As always we have fallen in love with some of the characters on the farm. The cattle are wonderful! Sometimes, particularly when they are hungry or excitable, they can be a touch intimidating but generally they are friendly and they love a good brush! That’s right, we have actually been brushing Highland Cattle!


“Albie” is the main man, the breeding bull of the biggest herd and full of gentle curiosity. As long as he gets his food first he is happy and the more you brush his beautiful pale cream coat the happier he is. The other bull on the farm named “Brad” is without any girlfriends at the moment and often likes to remind us of this fact. He seems to enjoy the attention of human females and therefore can be quite calm but always just that little bit more unpredictable.

My favourite by far is an elusive little white heifer who is still unsure of people and nervous of being touched or brushed. She’s become my little project and hearing that her mother was a bit of a psycho I would like to see if I can get her calm and confident before I leave. We’ve been making progressive steps and I’d forgotten just how much I love the challenges of training and getting inside the head of an an animal.

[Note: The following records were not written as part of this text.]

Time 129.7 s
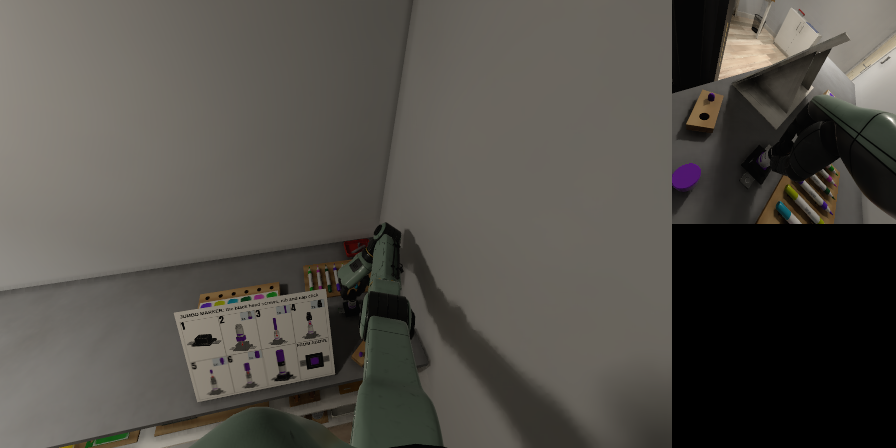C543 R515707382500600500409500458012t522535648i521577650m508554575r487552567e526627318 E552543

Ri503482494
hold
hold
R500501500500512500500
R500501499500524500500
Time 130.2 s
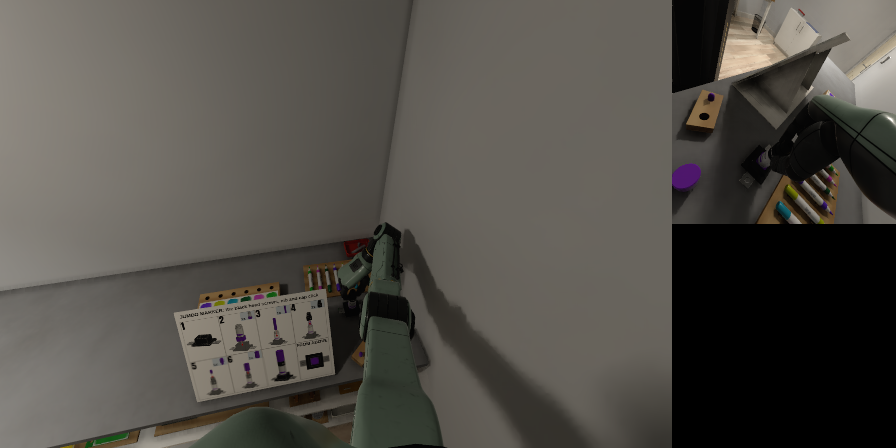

There’s also “The Wild Bunch” whom, as the name suggests, aren’t exactly tame but have calmed down a lot since our arrival.

The projects within the farm have been incredibly varied. I can be waist deep in a hole i’ve dug one minute then helping to make preserves the next so we’ve certainly never been bored. And we really did miss having a base; a home away from home.

Sharing the family life with us was another Workawayer. An American with a zealous enthusiasm and a penchant for all things zucchini. It made me laugh that we spoke the same language, experienced similar lives from across the pond and yet there were still language and experience barriers between us. We once had a full blown conversation about the differences between “bugger” and “bogie” within English and American. She’s also taught us all about SUCKER HOLES! (For anyone interested these are holes in cloud formations that let through some sunshine and give you hope that a sunny day may be about to appear on the horizon).

It’s been fantastic to settle down into a rhythm again although convincing ourselves to get organised whilst being introduced to the farm was difficult. With every new Workaway stay there’s a new system to learn, a new kitchen to find your way around, a new set of house rules, a new bunch of names and plenty of new food. This being good quality country kitchen food mainly picked from the vegetable patch just outside 10 minutes before we’re due to eat it makes it outstanding and Peter and I have both put on weight. The farmers market with visiting with the most incredibly delicious fudge and cheese didn’t help matters either.

Working on the farm has also given me a chance to sit back and appreciate New Zealand one last time before we leave it. We sat through the tail end of Cyclone Cook and felt the judder of yet another earthquake but we’ve also been able to stride out in the dew filled grass every morning with the early mist rolling over the hill tops and the sun burning through to reveal blue skies and glorious autumn sunshine. It may not be quite home or England or even Yorkshire but New Zealand really is a green and pleasant land.